ASIAWORLDVIEW – Casio merilis dua jam tangan G-Shock berbahan logam baru, yaitu GMCB2100D-1A dan GMCB2100D-2A. Jam tangan ini didasarkan pada G-Shock tahun 1983 yang asli, dengan bezel segi delapan yang sama.
Namun memiliki fitur-fitur yang diperbarui. Tentu saja, mengadaptasi kecanggihan Casio.
Kedua jam tangan ini memiliki casing, bezel, tali jam, dan gesper sekali sentuh dari baja tahan karat. Kedua jam tangan ini dibuat tangguh, dengan penyangga resin di dalamnya untuk menangani guncangan, meskipun terbuat dari logam. Bezel dibuat dalam beberapa tahap, dengan lapisan khusus di bagian atas dan lapisan mengkilap di bagian samping.
Baca Juga: G-SHOCK Indonesia Gaet Rizky Ridho untuk Kampanye Limitless
Ukurannya 51,3 × 46,3 × 12,4 mm dan beratnya 171 gram. Jam tangan ini tahan air hingga 200 meter, tahan guncangan, dan memiliki mahkota sekrup yang sesuai dengan bentuk bezel.

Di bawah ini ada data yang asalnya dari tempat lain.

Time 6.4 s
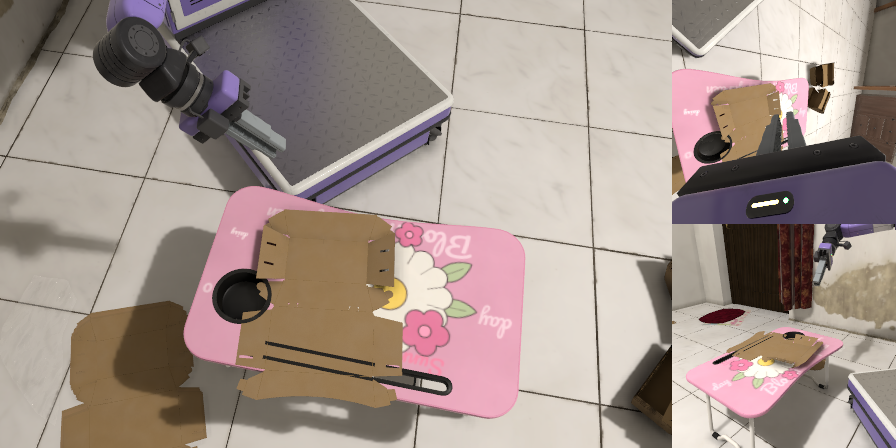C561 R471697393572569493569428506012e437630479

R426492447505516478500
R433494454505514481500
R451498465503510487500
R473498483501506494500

Jam tangan ini menggunakan tenaga surya dengan sistem Tata Surya Tangguh Casio, dan baterainya dapat bertahan hingga 18 bulan dalam mode hemat daya. Jam tangan ini terhubung ke ponsel melalui Bluetooth dan aplikasi CASIO WATCHES, yang memungkinkan Anda mengatur waktu secara otomatis, melihat waktu di 300 kota, dan menemukan ponsel Anda.
Jam tangan ini memiliki stopwatch 1 detik dengan batas 24 jam, penghitung waktu mundur dari 1 menit hingga 24 jam, dan alarm harian. Lampu latar LED membuatnya mudah dilihat dalam gelap. Kalender diprogram hingga tahun 2099.
Jarum jam bersinar dalam gelap, dan arloji menunjukkan dua zona waktu. Layarnya memiliki tiga jarum penunjuk dan tombol yang lebih kecil untuk mode, tingkat baterai, hari, dan zona waktu kedua.